LLM GPU Inference Calculator: A Hardware Planning Assistant for Large Model Deployment

LLM GPU Inference Calculator: A Hardware Planning Assistant for Large Model Deployment

This is a GitHub tool maintained by enesarac (original link: https://github.com/enesarac/llm-gpu-inference-calculator, updated on 2026-05-23). Its core value lies in helping users estimate memory requirements, time to first token (TTFT), latency, and throughput when deploying large language models, providing data support for GPU selection and model configuration, and solving hardware planning challenges in private deployment.

Background: Dilemmas in Hardware Selection for Large Model Deployment

With the implementation of LLM applications, the demand for private deployment is growing, but teams often face confusion: How much memory does a certain model need? Can the current GPU meet the TTFT requirements? What concurrency can a single card support? How much memory is saved after quantization? What is the impact of different precisions on performance? These answers are scattered in documents, and there is a lack of a unified calculation tool.

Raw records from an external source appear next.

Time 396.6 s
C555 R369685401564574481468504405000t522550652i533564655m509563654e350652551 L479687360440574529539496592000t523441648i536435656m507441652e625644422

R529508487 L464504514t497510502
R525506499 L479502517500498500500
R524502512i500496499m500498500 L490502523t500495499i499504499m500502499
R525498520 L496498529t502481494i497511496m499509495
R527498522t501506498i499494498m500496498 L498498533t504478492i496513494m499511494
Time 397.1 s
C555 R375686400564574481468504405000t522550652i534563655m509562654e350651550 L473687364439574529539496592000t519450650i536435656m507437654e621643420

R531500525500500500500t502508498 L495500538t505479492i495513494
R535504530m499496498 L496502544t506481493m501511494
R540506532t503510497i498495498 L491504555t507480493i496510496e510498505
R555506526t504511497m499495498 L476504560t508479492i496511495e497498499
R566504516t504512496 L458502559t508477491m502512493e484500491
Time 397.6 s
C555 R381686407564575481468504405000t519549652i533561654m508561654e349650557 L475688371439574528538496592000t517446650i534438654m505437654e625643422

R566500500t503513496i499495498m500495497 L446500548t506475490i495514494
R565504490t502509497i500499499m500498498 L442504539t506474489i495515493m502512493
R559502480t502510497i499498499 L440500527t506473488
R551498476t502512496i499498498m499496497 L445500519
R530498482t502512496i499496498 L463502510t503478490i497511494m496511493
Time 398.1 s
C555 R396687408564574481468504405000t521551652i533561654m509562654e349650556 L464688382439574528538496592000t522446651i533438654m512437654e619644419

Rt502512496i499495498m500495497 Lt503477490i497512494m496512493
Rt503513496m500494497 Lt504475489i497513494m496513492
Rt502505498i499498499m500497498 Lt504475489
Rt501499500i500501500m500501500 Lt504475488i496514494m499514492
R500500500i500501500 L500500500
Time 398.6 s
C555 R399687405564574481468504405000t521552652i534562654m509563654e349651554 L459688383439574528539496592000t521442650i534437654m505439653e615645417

Core Value of the Tool: Key Indicator Calculation and Hardware Matching

1. TTFT Estimation: Based on model parameters, GPU computing power, and bandwidth, evaluate the user waiting experience for interactive applications;
2. Memory Requirement Calculation: Integrate model weights, KV cache, activations, and framework overhead, supporting memory saving analysis for precisions like FP16/INT8/INT4;
3. Latency and Throughput Analysis: Estimate performance under different batch sizes and sequence lengths to find the optimal configuration;
4. GPU-Model Matching Suggestions: Determine whether consumer-grade (e.g., RTX4090) or enterprise-grade (e.g., A100/H100) GPUs can support the target model and concurrent services.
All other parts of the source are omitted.